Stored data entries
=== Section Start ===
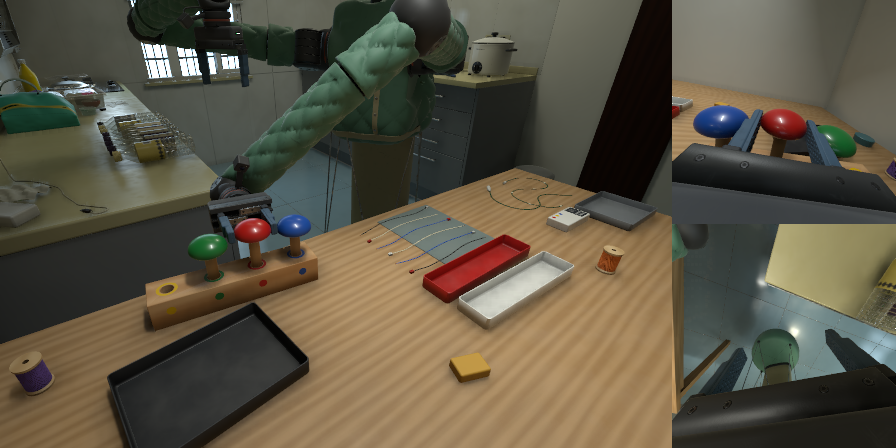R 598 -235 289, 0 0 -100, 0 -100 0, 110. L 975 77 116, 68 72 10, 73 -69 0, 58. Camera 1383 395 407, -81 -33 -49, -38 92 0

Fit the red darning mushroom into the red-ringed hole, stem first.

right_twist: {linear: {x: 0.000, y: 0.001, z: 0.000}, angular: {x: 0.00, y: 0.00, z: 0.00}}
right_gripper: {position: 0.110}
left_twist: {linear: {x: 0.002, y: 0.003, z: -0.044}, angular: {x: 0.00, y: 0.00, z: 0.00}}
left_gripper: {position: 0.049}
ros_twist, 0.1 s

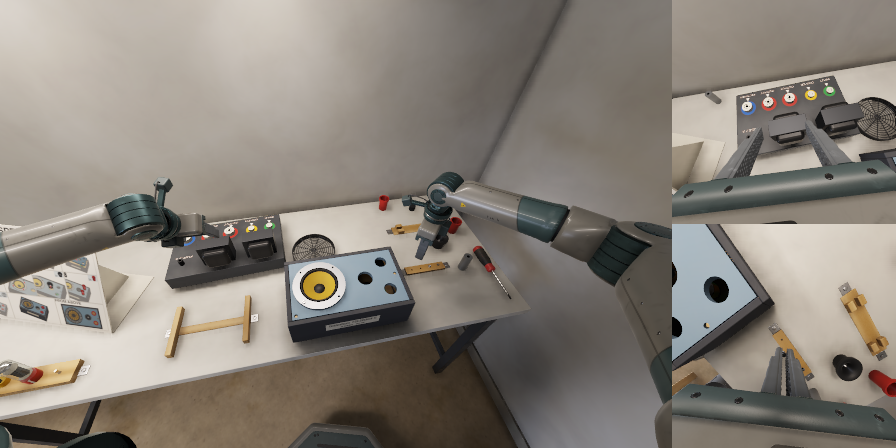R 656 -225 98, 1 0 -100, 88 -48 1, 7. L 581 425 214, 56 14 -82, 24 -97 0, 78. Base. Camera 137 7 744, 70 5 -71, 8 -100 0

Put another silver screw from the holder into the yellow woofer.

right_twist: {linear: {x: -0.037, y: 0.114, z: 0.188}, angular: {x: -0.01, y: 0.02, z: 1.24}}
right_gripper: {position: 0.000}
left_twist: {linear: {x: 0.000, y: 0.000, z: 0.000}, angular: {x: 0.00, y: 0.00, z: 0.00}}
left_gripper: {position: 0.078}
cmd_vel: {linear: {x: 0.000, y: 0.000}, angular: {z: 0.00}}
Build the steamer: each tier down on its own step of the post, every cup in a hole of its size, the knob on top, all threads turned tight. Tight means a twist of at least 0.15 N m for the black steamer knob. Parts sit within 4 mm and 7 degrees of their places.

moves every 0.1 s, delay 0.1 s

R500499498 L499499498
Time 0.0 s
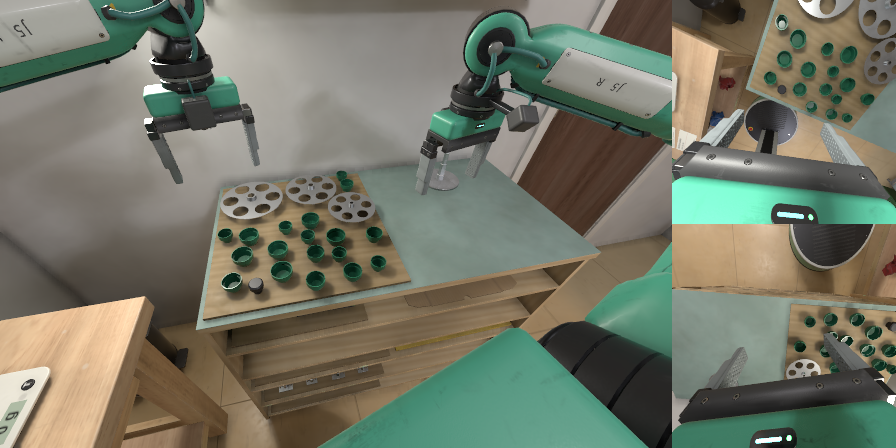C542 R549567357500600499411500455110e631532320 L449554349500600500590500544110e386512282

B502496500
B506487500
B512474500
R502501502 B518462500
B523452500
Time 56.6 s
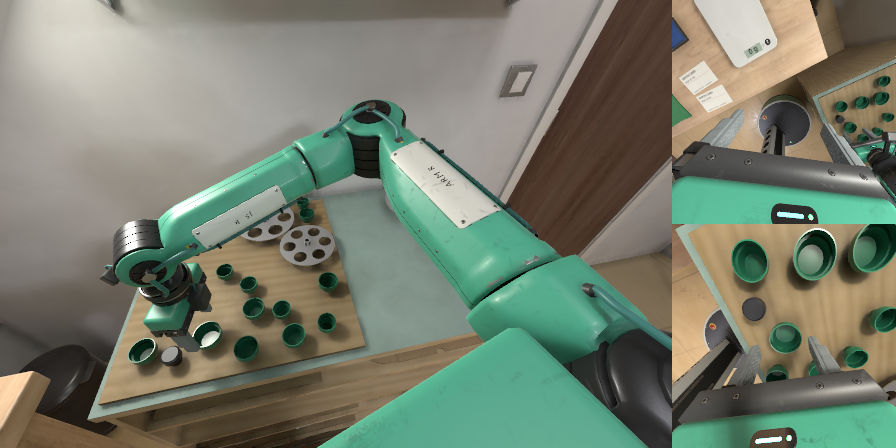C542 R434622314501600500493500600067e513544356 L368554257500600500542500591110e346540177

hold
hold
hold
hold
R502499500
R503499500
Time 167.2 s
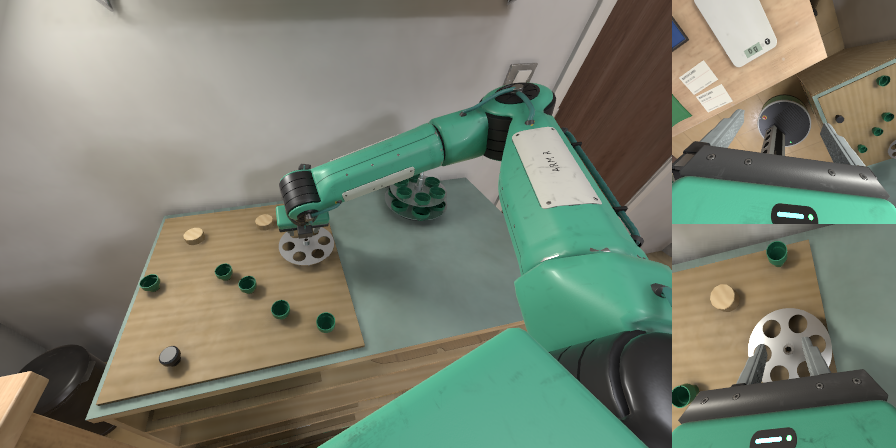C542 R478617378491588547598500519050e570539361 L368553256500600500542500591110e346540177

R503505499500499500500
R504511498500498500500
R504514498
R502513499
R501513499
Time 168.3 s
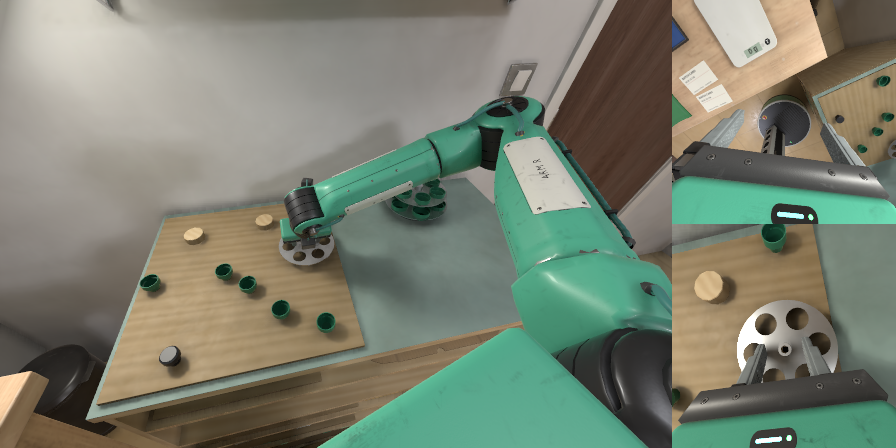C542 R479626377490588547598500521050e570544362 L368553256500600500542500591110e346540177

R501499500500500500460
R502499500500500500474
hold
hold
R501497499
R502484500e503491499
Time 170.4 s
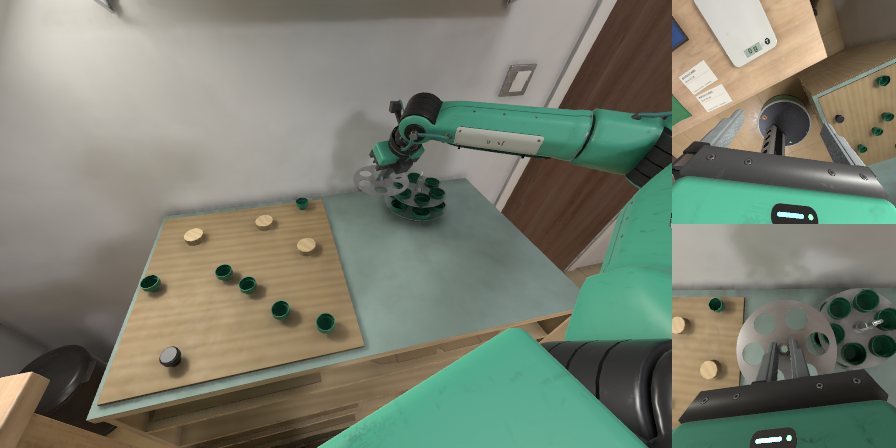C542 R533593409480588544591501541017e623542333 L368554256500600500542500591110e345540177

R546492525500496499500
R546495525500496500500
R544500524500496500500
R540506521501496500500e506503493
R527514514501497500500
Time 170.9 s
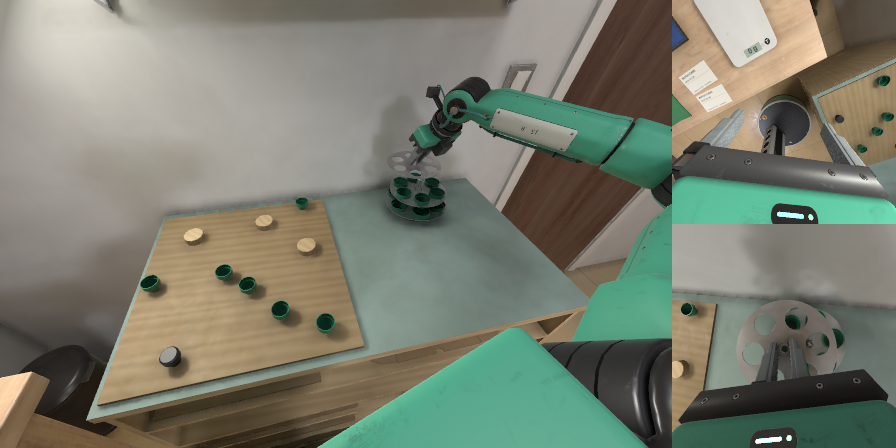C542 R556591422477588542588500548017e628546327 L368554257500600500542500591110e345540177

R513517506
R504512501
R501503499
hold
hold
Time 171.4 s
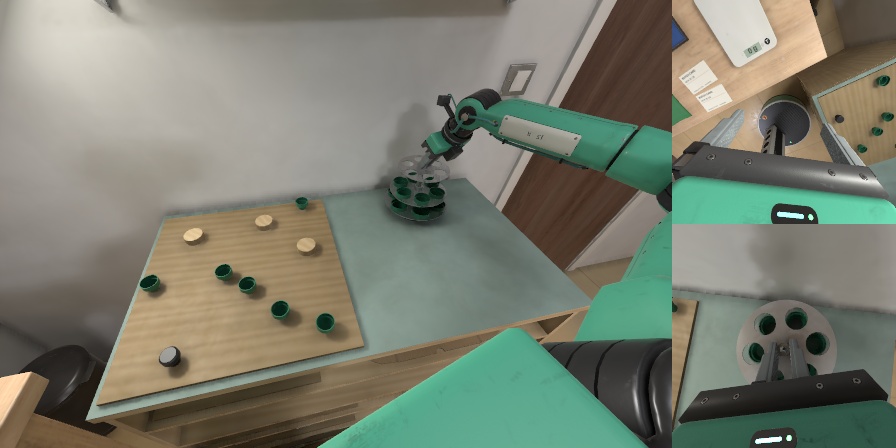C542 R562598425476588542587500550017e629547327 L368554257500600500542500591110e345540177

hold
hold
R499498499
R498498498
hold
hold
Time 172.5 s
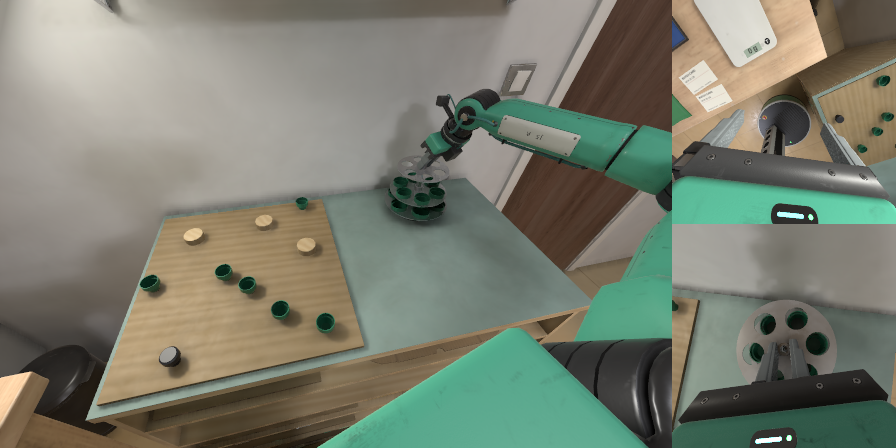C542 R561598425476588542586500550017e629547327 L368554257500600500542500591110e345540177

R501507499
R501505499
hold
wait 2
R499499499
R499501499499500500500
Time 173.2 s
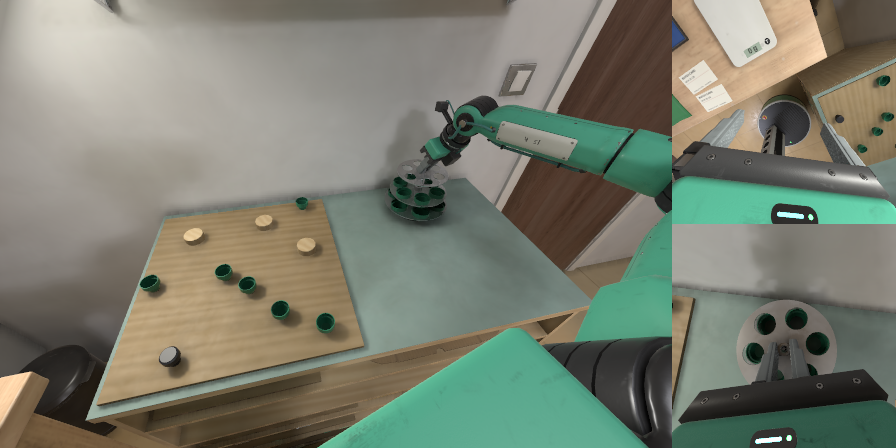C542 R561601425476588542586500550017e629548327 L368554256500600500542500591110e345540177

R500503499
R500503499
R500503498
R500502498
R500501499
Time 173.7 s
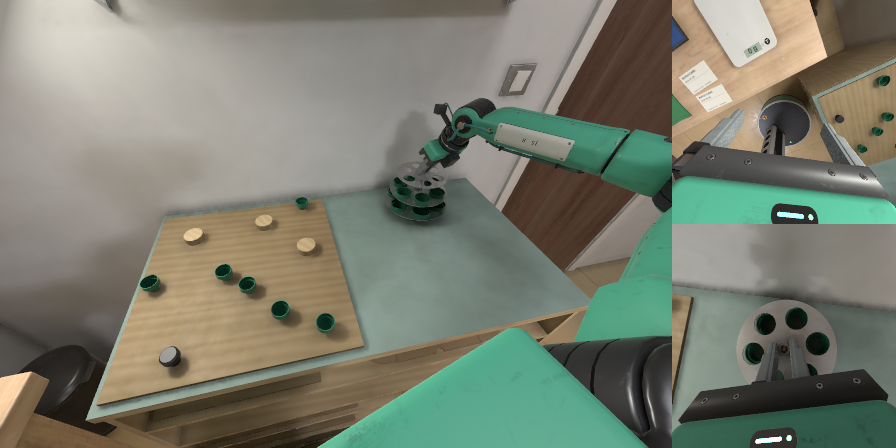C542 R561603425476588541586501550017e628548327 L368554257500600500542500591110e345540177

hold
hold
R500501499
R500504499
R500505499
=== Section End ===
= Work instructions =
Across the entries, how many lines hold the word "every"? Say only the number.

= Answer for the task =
2